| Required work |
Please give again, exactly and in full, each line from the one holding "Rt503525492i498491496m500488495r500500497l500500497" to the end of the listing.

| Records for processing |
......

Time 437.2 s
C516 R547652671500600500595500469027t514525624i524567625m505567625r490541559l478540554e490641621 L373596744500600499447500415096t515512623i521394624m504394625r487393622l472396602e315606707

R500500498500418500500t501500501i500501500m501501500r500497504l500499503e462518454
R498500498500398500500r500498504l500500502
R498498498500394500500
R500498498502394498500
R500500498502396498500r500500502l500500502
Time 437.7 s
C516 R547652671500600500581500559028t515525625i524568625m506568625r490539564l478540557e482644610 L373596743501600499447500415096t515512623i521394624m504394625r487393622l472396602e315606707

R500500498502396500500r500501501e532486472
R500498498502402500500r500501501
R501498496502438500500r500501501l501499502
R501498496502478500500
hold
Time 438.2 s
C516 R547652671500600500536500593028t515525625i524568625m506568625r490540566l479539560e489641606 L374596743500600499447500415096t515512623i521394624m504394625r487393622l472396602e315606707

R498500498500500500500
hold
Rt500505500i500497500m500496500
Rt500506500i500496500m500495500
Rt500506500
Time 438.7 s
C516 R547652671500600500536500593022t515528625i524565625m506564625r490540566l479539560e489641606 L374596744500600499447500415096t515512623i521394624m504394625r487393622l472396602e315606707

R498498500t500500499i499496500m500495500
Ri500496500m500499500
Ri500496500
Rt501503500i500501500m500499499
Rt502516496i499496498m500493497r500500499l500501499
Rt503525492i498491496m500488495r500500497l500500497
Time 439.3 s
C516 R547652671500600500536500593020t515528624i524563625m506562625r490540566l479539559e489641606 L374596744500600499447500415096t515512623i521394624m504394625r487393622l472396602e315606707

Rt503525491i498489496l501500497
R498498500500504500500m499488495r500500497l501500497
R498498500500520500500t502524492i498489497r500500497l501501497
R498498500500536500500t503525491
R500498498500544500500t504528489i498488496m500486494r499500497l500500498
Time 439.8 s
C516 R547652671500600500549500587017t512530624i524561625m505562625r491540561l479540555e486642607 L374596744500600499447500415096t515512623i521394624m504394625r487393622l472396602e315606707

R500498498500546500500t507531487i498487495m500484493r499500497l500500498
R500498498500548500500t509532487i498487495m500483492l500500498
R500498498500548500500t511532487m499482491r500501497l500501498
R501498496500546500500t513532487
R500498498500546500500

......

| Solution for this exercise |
Rt503525492i498491496m500488495r500500497l500500497
Time 439.3 s
C516 R547652671500600500536500593020t515528624i524563625m506562625r490540566l479539559e489641606 L374596744500600499447500415096t515512623i521394624m504394625r487393622l472396602e315606707

Rt503525491i498489496l501500497
R498498500500504500500m499488495r500500497l501500497
R498498500500520500500t502524492i498489497r500500497l501501497
R498498500500536500500t503525491
R500498498500544500500t504528489i498488496m500486494r499500497l500500498
Time 439.8 s
C516 R547652671500600500549500587017t512530624i524561625m505562625r491540561l479540555e486642607 L374596744500600499447500415096t515512623i521394624m504394625r487393622l472396602e315606707

R500498498500546500500t507531487i498487495m500484493r499500497l500500498
R500498498500548500500t509532487i498487495m500483492l500500498
R500498498500548500500t511532487m499482491r500501497l500501498
R501498496500546500500t513532487
R500498498500546500500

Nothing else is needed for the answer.